Hodaka eventually rescues Hina. Without the human sacrifice, the torrent of rain resumes. Three years later, the unending rain has submerged parts of Tokyo. To my befuddlement, characters who have huge stakes in the sun coming out (ie. Keisuke who was forbidden from seeing his asthma-ridden daughter unless the rain stopped) seem to completely flip their views by the end. Keisuke even tells Hodaka that it wasn’t his and Hina’s fault for the perpetual rain and the world was just “crazy”. I’m still trying to decipher Shinkai’s direction to support two teenagers’ decision to maintain their relationship at the cost of rain flooding Tokyo. Was Shinkai excusing their actions with a blanket statement that the world is unpredictable? Did he want to say that climate change is just the world being crazy as usual and humans aren’t at fault? Or did he want to warm the viewers’ hearts with a display of love-at-all-costs?

I wished the themes and story were more intellectual and fleshed out. The story’s fantastical elements provide more leeway in creating explanations: it’s your world, so if you can’t find a scientific reason, make up some more (reasonable in the context) stuff. Even then, we get very little about the weather maiden, why she needs to be sacrificed, and how humans are connected to the sky. In other instances where we get interesting details that I think will come into play later in the story, they turn out to be red herrings never to be mentioned again.

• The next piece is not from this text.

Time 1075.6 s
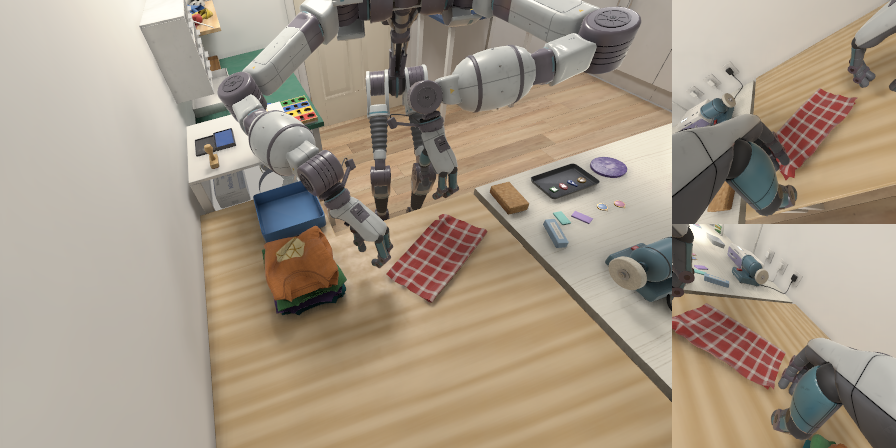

Things I liked about the film? It was, like all Makoto Shinkai films, beautiful and surreal. In some instances, the music and animation are especially well-coordinated, like when the fish swim in the cumulonimbus clouds or when Hina stands on a bridge and prays for the rain to stop and the clouds part for the sun to shine through. I appreciated the artistic attention to detail, from the surprising variety of love hotels in Kabukicho to Hina’s instant ramen dish preparation. I enjoyed almost all of the side characters’ quirks and habits.

Overall, however, I was distracted.

I was distracted by questions about characters, by my growing incredulity at how similar so many moments were to those in Your Name, by the morally ambiguous themes that had me thinking about gun usage and abandoned children and teenage relationships and floods–and maybe these elements would have worked better together had the characters been better realized.

I was so distracted that even the stunning animation couldn’t win me over this time.